As the slow path requires more registers than the fast path, an attempt has been

made to reduce register pressure in the slow path by storing some intermediate

variables in local memory, which may affect performance because of local memory

high latency and bandwidth (see Section At present, 28 bytes of local

memory are used by single-precision functions, and 44 bytes are used by doubleprecision

functions. However, the exact amount is subject to change.[/codebox]

Well, I now know for sure that the lmem usage exists because of those math functions, -use_fast_math removes lmem entirely.

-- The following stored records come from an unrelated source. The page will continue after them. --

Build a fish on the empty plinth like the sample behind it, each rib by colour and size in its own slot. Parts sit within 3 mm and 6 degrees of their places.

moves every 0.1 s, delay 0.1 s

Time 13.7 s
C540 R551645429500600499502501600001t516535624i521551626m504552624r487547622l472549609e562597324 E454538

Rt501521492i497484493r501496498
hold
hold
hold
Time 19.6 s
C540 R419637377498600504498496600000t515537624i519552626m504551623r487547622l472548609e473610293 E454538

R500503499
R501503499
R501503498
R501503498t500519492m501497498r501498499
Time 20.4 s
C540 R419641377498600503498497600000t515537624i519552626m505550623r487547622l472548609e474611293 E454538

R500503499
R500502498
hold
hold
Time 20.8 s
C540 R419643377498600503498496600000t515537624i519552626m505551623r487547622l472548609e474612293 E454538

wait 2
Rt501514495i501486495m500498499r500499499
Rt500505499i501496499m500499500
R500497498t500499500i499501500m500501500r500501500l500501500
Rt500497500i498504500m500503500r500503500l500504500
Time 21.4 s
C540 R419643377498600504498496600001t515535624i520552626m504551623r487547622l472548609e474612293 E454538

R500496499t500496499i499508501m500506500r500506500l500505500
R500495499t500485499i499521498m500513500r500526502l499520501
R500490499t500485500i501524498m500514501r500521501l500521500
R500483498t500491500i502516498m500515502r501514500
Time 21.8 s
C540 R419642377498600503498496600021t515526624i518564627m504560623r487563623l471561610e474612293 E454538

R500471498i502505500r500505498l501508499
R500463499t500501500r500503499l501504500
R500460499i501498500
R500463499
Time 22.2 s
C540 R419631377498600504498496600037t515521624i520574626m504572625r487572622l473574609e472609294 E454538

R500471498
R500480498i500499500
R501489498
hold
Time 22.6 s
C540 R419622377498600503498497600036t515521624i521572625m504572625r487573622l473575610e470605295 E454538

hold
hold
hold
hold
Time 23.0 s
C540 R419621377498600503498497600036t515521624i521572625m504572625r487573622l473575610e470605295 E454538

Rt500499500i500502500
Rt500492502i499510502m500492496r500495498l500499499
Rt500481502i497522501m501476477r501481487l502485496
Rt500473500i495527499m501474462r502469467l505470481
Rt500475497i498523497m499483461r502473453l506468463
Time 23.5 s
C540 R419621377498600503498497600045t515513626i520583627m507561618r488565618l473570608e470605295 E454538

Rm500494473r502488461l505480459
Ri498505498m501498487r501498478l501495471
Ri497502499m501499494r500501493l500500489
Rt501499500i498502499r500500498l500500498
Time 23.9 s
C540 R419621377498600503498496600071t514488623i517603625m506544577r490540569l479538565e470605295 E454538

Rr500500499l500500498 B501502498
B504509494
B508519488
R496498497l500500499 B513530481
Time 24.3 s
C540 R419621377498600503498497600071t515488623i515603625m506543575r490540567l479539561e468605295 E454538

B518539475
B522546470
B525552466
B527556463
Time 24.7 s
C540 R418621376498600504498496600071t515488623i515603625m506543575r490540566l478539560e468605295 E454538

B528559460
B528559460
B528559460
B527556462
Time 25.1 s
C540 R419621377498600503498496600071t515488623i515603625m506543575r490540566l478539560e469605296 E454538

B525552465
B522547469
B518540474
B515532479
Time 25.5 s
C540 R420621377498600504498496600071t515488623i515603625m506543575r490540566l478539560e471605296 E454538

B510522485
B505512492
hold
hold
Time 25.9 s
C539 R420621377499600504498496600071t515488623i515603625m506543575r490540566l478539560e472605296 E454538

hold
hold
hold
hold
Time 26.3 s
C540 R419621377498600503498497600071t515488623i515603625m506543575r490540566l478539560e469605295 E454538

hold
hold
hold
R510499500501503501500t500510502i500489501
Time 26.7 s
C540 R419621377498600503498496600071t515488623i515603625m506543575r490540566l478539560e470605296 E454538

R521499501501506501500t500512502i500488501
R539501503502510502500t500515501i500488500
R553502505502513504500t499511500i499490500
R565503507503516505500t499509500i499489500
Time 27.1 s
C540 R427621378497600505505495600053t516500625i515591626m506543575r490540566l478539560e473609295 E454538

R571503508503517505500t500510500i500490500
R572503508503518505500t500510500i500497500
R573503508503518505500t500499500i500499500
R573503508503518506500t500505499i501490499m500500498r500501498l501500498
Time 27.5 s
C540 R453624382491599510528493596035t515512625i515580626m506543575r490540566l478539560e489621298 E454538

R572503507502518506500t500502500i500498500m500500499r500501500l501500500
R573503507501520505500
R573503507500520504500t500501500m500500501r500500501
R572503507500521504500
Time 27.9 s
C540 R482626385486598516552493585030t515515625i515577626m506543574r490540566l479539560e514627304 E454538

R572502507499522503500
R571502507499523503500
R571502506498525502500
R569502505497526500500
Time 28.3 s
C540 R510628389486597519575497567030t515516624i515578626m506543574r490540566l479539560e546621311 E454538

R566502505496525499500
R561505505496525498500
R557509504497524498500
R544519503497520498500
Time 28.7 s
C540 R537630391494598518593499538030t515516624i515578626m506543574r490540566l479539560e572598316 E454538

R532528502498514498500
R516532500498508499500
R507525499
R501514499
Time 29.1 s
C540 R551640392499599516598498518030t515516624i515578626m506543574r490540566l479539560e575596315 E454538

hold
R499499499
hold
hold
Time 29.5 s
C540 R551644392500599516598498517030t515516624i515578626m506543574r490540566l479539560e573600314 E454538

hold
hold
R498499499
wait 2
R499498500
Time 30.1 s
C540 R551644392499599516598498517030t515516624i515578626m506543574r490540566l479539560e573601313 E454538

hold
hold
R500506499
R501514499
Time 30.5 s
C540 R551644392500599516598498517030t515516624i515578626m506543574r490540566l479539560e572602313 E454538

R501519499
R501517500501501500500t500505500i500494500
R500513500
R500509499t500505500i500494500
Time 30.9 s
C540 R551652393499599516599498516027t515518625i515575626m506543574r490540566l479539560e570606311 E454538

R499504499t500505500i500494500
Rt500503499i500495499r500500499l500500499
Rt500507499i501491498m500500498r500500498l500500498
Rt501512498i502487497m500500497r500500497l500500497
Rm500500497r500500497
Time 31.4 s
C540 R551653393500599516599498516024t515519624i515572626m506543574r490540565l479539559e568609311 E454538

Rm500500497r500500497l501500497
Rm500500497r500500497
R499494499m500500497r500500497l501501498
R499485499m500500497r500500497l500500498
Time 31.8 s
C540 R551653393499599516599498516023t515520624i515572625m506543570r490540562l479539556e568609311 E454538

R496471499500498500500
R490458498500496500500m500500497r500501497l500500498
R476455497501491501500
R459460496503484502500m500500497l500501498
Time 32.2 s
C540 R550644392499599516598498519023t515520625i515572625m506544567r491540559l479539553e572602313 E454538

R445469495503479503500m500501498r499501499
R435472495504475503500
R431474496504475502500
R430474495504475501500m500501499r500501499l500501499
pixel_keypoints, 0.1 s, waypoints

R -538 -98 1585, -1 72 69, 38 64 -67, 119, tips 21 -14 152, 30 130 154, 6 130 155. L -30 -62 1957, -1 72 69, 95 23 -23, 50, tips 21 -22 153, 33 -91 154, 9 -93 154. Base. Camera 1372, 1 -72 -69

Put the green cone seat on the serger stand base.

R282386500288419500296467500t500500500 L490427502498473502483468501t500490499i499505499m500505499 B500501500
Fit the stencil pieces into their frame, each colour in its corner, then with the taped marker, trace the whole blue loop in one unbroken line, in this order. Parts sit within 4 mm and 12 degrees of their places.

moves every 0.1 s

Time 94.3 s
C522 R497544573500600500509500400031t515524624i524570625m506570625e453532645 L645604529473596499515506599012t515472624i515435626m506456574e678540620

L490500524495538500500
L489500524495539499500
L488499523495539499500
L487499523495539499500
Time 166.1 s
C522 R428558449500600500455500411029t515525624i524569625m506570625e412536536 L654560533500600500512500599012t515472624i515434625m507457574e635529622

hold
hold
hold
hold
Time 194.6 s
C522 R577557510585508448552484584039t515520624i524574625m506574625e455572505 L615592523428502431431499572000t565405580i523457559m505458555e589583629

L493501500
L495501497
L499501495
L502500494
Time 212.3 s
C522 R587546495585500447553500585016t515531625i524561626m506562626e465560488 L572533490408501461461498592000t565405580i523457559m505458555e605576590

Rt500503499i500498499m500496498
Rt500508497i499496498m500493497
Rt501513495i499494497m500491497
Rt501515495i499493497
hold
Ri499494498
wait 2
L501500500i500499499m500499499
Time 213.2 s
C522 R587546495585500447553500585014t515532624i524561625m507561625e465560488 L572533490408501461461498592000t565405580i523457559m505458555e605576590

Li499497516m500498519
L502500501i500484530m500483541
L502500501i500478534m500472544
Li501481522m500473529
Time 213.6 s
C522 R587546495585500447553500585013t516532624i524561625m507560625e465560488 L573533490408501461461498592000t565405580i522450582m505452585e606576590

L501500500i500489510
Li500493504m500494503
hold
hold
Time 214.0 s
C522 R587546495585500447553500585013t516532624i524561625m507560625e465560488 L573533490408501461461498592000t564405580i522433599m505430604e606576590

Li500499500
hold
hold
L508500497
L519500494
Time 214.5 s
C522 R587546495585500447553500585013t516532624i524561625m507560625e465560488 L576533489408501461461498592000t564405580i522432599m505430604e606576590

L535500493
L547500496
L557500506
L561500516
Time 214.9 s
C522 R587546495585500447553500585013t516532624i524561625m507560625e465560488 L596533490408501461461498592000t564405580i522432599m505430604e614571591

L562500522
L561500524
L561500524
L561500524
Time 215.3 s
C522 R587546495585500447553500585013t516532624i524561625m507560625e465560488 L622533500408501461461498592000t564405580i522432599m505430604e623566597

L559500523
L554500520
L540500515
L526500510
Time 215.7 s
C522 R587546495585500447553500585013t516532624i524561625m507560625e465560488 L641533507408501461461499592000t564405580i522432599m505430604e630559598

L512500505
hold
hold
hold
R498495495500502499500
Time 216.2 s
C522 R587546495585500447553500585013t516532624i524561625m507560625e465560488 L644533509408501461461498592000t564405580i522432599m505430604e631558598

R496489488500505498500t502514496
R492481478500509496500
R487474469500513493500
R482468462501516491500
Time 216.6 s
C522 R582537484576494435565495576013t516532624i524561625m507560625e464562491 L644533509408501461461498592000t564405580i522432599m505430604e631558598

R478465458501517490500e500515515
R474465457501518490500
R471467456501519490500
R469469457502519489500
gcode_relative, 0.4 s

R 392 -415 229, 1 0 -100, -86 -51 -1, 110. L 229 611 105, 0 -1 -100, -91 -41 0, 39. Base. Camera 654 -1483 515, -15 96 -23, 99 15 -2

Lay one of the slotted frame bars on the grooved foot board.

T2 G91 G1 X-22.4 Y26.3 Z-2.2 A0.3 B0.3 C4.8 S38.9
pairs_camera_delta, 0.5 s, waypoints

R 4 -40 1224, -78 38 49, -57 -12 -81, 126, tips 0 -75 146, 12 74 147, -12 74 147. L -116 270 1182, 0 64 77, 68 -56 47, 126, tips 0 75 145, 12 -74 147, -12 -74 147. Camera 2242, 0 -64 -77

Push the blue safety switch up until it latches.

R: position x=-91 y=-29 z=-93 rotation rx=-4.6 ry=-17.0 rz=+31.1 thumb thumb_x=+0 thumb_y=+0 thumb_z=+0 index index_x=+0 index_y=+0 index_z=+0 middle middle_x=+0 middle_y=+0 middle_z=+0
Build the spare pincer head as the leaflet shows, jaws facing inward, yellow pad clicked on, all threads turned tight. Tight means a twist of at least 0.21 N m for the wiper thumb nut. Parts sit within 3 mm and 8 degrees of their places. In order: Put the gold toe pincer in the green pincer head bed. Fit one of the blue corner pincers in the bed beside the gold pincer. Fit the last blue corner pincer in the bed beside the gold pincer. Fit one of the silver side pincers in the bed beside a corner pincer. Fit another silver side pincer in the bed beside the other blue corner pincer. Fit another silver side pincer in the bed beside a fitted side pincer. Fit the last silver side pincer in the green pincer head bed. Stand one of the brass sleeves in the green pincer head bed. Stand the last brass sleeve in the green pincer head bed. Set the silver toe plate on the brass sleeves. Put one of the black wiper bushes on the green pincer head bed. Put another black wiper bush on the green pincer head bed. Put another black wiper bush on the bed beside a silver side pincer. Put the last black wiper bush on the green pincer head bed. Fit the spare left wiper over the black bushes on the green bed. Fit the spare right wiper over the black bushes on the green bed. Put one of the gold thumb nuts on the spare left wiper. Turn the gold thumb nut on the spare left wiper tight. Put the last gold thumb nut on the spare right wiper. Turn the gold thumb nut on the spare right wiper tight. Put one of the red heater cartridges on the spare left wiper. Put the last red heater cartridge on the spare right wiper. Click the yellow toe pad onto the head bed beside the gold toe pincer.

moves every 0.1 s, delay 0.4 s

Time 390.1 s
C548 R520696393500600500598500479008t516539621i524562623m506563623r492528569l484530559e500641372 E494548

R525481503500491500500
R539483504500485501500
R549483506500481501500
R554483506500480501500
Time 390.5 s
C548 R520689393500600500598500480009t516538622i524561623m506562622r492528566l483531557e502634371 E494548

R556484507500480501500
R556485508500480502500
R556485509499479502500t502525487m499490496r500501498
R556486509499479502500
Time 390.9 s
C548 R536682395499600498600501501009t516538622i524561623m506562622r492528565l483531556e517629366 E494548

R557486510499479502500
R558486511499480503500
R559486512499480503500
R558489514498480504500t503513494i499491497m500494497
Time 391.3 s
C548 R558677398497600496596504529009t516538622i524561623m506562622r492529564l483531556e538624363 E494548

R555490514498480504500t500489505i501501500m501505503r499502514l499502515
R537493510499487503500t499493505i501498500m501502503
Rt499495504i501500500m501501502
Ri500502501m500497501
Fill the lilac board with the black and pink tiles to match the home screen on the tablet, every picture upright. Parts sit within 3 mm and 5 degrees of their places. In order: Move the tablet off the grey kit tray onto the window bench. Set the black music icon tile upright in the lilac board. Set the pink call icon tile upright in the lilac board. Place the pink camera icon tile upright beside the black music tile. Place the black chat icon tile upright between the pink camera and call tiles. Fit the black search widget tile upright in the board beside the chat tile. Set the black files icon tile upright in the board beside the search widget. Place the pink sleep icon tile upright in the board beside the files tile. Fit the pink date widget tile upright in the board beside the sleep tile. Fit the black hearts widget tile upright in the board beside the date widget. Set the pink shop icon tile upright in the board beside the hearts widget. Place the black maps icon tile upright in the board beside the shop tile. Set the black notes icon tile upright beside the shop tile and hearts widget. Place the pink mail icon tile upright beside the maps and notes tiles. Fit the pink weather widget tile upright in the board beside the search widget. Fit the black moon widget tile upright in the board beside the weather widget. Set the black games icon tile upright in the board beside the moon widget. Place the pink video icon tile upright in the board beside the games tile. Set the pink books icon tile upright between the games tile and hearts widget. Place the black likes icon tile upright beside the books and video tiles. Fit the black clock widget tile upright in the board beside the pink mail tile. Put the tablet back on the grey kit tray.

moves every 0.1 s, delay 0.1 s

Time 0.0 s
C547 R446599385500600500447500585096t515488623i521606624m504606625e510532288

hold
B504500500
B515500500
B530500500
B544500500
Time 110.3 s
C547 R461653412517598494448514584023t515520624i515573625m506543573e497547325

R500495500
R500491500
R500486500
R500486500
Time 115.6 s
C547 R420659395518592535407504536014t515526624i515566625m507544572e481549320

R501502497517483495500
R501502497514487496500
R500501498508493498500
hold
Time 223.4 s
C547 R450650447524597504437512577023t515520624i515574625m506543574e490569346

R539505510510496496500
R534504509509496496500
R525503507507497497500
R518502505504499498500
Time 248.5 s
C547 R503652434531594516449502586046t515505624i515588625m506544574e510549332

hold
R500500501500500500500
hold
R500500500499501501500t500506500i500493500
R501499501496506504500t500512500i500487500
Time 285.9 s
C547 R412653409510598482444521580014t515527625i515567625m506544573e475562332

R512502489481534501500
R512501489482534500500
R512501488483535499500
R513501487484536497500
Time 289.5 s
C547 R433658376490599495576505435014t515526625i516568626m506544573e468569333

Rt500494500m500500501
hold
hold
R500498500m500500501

It increased run time by ~7%.

I think now I’m going to focus on ekking out that last block per MP (i am at 6, can get to 8 with a slight reduction in shared mem!).

Make sure fast math does not give u wrong answers ;)

Increasing occupancy past 50% typically only provides very tiny performance gains.

Agreed… I did see a change to myvalues, but my code is a Monte Carlo one and so it is stochastic in nature - since the error from fast-math should also be stochastic, I could make an argument that fast math is okay.

However… I won’t make that argument, I will merely include it in my write-up as 'something considered, which results in [TBD with the final version of the code]% increase in performance and x% deviation in the result." That would make it suitable for scoping calculations, where many more are run, but less accuracy is expected.

Agreed, but it looks like I could test it out with only minimal programming effort (i’m talking 10 minutes here).

So we’ll see, Right now I’m at 38%, and would love to get to 50%.